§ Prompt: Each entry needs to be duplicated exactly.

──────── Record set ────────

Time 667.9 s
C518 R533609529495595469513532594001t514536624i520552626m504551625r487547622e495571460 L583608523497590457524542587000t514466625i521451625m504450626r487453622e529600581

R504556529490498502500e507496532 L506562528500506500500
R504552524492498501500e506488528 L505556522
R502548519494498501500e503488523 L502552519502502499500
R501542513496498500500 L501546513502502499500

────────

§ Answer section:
Time 667.9 s
C518 R533609529495595469513532594001t514536624i520552626m504551625r487547622e495571460 L583608523497590457524542587000t514466625i521451625m504450626r487453622e529600581

R504556529490498502500e507496532 L506562528500506500500
R504552524492498501500e506488528 L505556522
R502548519494498501500e503488523 L502552519502502499500
R501542513496498500500 L501546513502502499500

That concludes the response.